Wolfgang W. Bein / Lawrence L. Larmore: Trackless Servers: Lesson I

Lesson I. The 2-Server Problem and Work Functions

Consider the classic 2-server problem in a metric space M. As is customary in discussions of on-line problems, we shall frequently refer to the on-line algorithm in the first person plural, and to the optimal off-line algorithm as the adversary. Sometimes the adversary is also referred to as "she."
We have (that is, the online algorithm has) two servers in M. We may assume that one of them is at r, the point which was most recently requested, and the other is at some other point s.
Our two servers are initially at two given points, s_0 and r_0. The optimal (that is, adversary's) servers must begin at the same two points.
The adversary generates a sequence of requests, r_1, r_2, ... r_n in M. Simultaneously , the adversary must service the same sequence with its own servers, meaning that, at time t, the adversary must move one server to r_t, the other server where it was. In general, we do not know where the adversary's other server is, although, since we can assume that the adversary is lazy, we can assume that it is at s_0, or at r_i for some i < t.
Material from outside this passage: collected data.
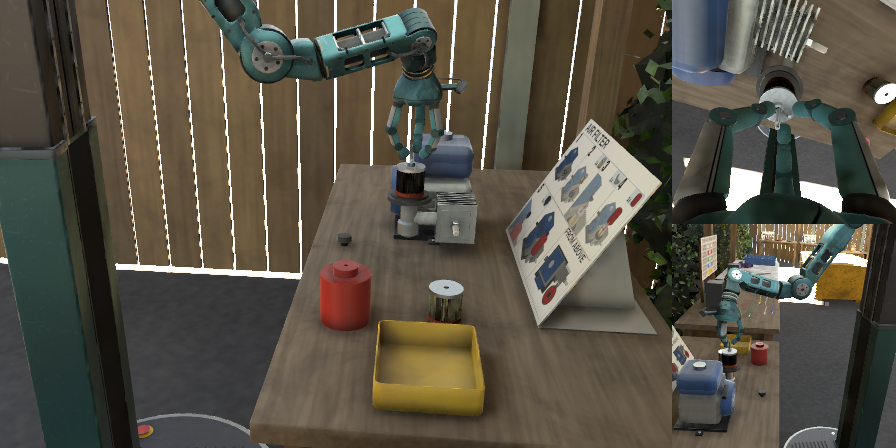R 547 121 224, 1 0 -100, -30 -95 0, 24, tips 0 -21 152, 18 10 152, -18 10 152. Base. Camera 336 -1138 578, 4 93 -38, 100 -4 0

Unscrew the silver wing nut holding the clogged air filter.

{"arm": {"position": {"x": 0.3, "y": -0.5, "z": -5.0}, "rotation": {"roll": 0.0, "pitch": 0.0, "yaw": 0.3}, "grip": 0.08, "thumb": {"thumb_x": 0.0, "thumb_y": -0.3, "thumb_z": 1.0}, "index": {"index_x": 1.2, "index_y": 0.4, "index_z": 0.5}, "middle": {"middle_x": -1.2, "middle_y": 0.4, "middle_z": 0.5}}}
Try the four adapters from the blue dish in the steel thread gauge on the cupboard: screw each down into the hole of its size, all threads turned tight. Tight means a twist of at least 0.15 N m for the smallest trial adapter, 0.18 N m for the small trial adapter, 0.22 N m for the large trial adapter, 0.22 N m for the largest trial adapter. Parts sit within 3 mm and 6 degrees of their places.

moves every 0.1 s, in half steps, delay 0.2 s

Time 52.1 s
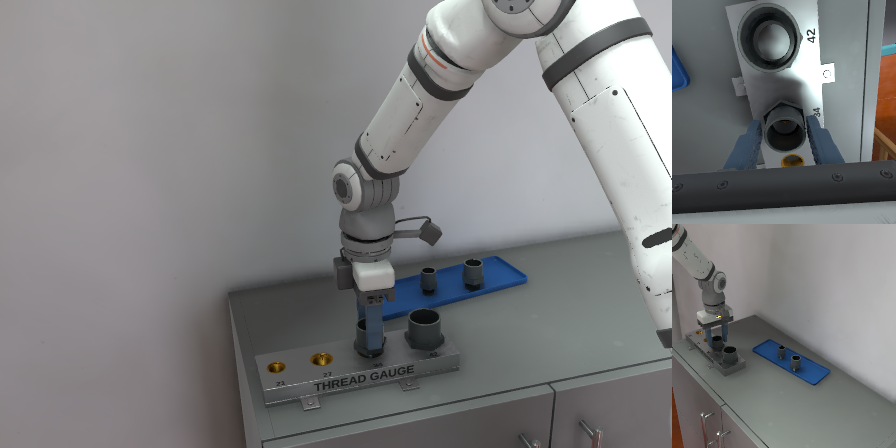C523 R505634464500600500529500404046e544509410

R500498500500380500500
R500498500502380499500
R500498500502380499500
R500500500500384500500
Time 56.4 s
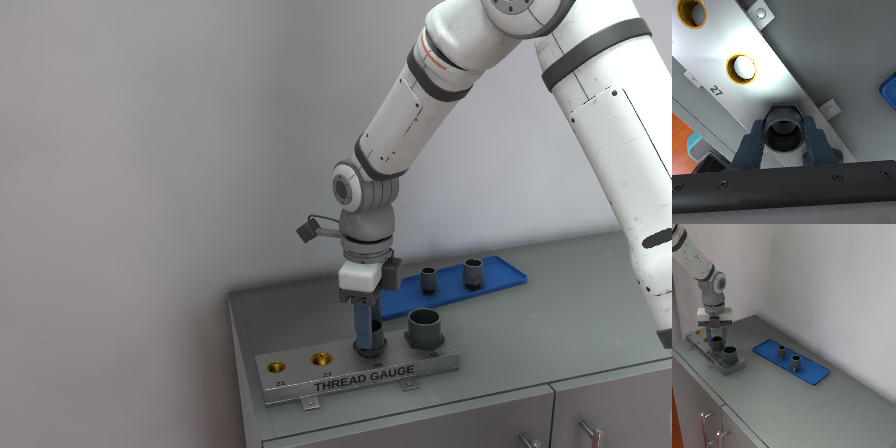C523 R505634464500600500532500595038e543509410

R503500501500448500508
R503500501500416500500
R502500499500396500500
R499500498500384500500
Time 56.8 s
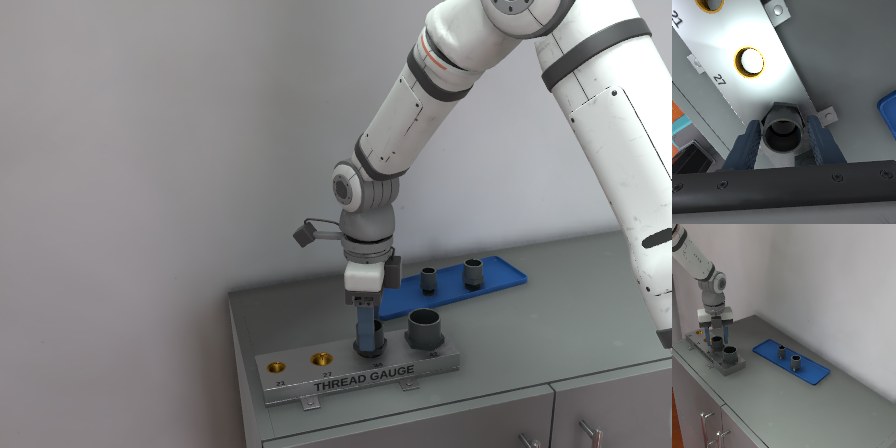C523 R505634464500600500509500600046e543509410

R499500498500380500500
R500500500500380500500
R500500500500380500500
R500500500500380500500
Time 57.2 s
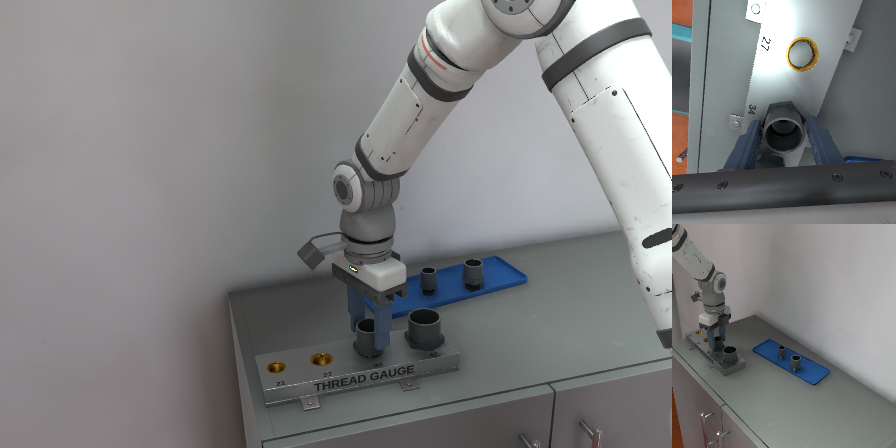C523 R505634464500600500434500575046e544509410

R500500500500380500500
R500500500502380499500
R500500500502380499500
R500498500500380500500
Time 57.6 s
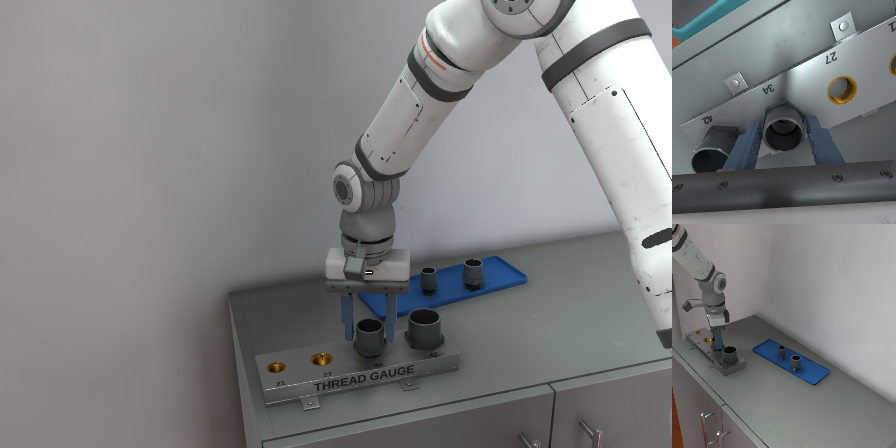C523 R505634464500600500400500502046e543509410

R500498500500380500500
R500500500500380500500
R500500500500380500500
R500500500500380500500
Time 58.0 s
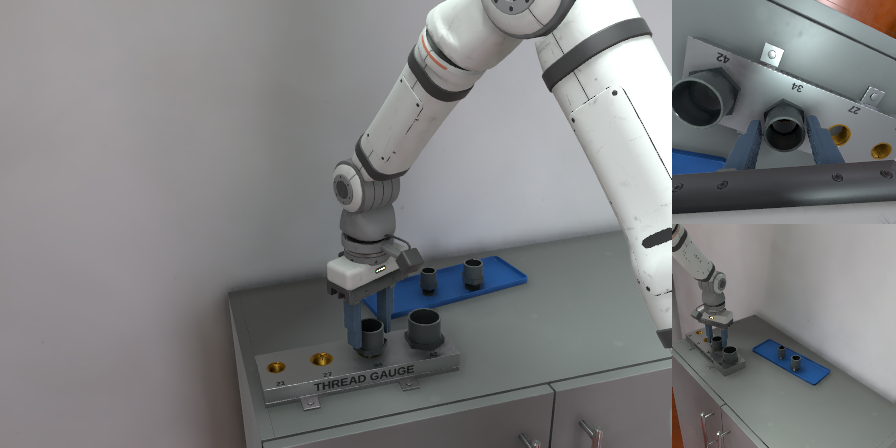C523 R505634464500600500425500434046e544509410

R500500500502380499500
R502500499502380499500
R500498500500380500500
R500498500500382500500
We let s_t be the location of our other server after t requests. Thus, our two servers are at s_t and r_t. Note that either s_t = r_{t-1} or s_t = s_{t-1}. If t is understood from context, we will use the relative notation: r = r_t, s = s_t, r' = r_{t+1}, and s' = s_{t+1}.
Work Functions. If rho = r_1 r_2 ... r_n is a request sequence, the optimal cost of servicing rho is computed using dynamic programming. A work function is very simply the table of partial calculations of that optimal cost at time any time step.
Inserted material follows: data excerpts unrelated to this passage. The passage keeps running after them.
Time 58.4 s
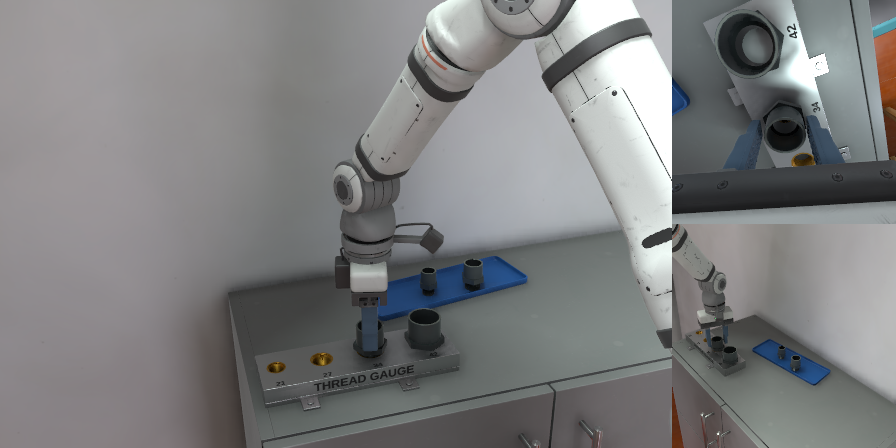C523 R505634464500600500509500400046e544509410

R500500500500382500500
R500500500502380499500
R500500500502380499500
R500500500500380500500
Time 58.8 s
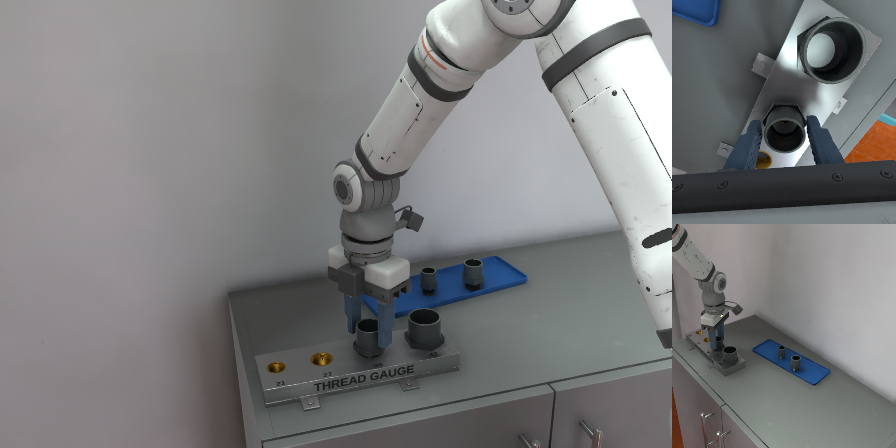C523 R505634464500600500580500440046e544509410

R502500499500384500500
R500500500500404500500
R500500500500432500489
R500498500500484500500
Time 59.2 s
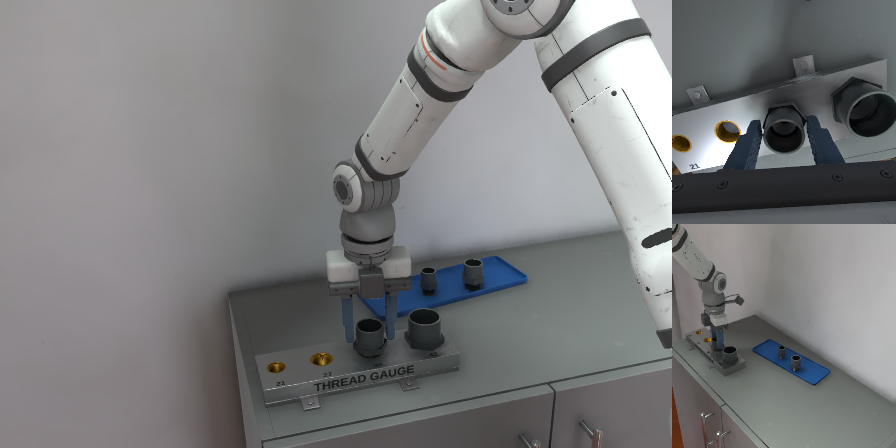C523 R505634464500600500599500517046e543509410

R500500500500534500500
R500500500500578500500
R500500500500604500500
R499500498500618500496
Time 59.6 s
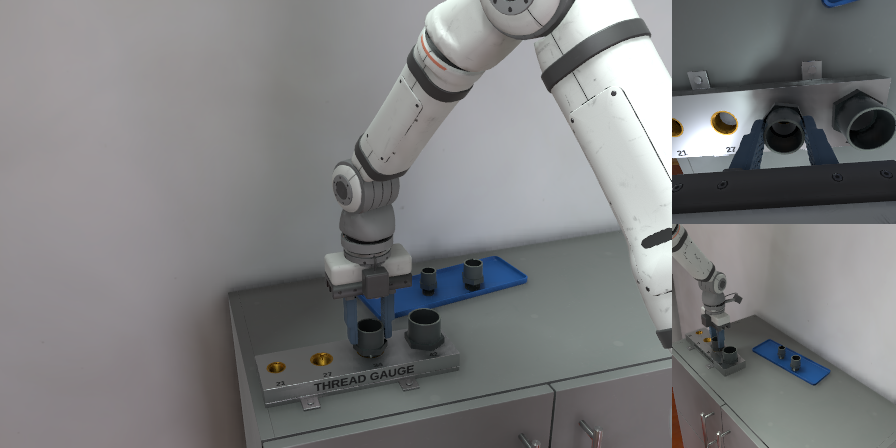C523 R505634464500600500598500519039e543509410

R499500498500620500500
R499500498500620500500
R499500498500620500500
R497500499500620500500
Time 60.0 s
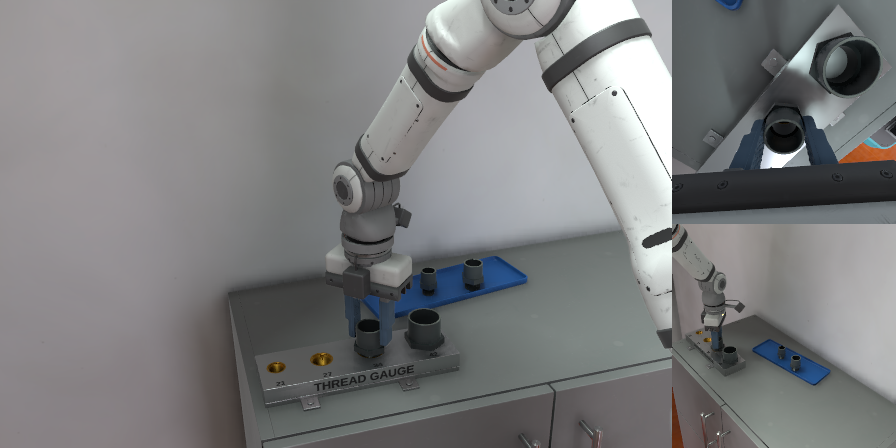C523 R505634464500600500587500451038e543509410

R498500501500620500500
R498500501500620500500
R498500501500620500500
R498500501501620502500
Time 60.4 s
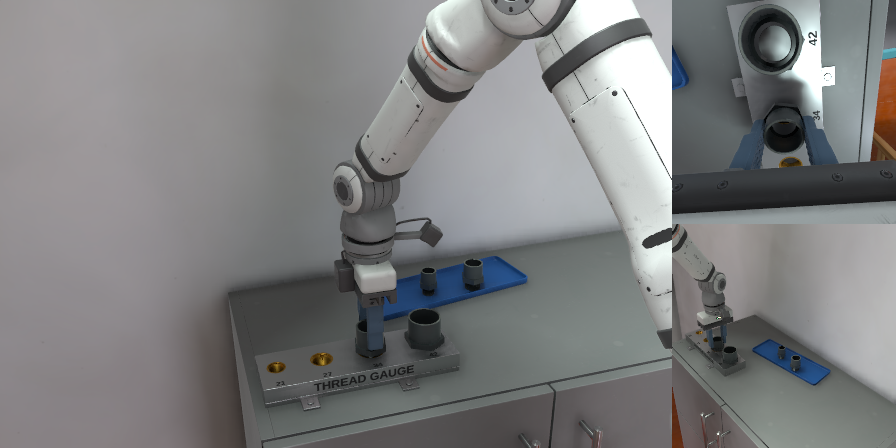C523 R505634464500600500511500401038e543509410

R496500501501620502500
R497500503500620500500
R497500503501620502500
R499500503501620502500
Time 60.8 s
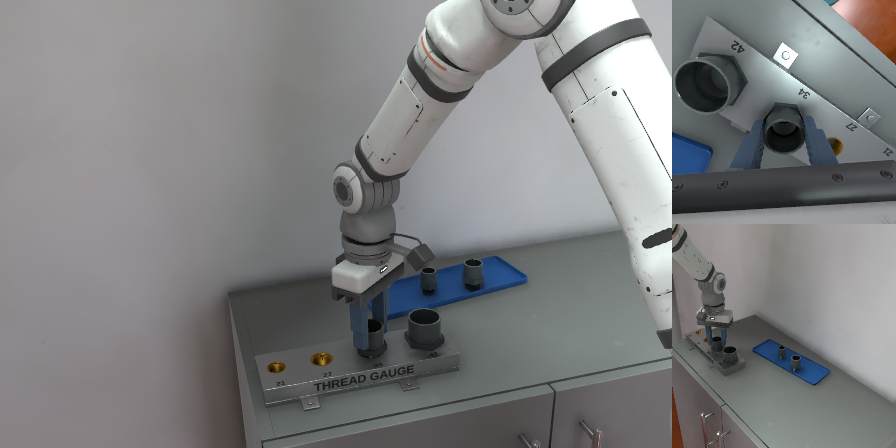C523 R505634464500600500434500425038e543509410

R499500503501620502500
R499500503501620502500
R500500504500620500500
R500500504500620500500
We define the workfunction w_t at time t to be a real-valued function defined on M, such that, for any p in M, w_t(p) is the minimum cost for two servers starting at r_0 and s_0 to serve the request sequence r_1 ... r_t, ending with its two servers at r_t and p.
Updating the Work Function. We use the relative notation w = w_t, w' = w_{t+1}, if t is understood. The update , which derives from dynamic programming, computes w' from w.
Exercise 1.1: Prove that update is computed by the following formula: w'(x) = min{rr' + w(x), rx + w(r')}. Answer.
Exercise 1.2: Prove that the work function is 1-Lipschitz, meaning that if xy is the distance between points x and y, then w(x) is less than or equal to w(y) + xy. Answer.
Offsetting the Workfunction. It is clear that the values of the work function grow ever larger as t increases. In order to simplify calculations, we introduce the notion of offset , which means to lower the value of the work function by a constant.
Using offset, we maintain the invariant that the minimum value of the work function is always 0. After computing w' from w, we let A be the minimum value of w', then redefine w' to be w' - A. We call A the offset value.
Obviously, after offset, the values of the work function will no longer be the optimal costs. But if we keep a running total of the offset values, that total will equal the optimal cost at time n.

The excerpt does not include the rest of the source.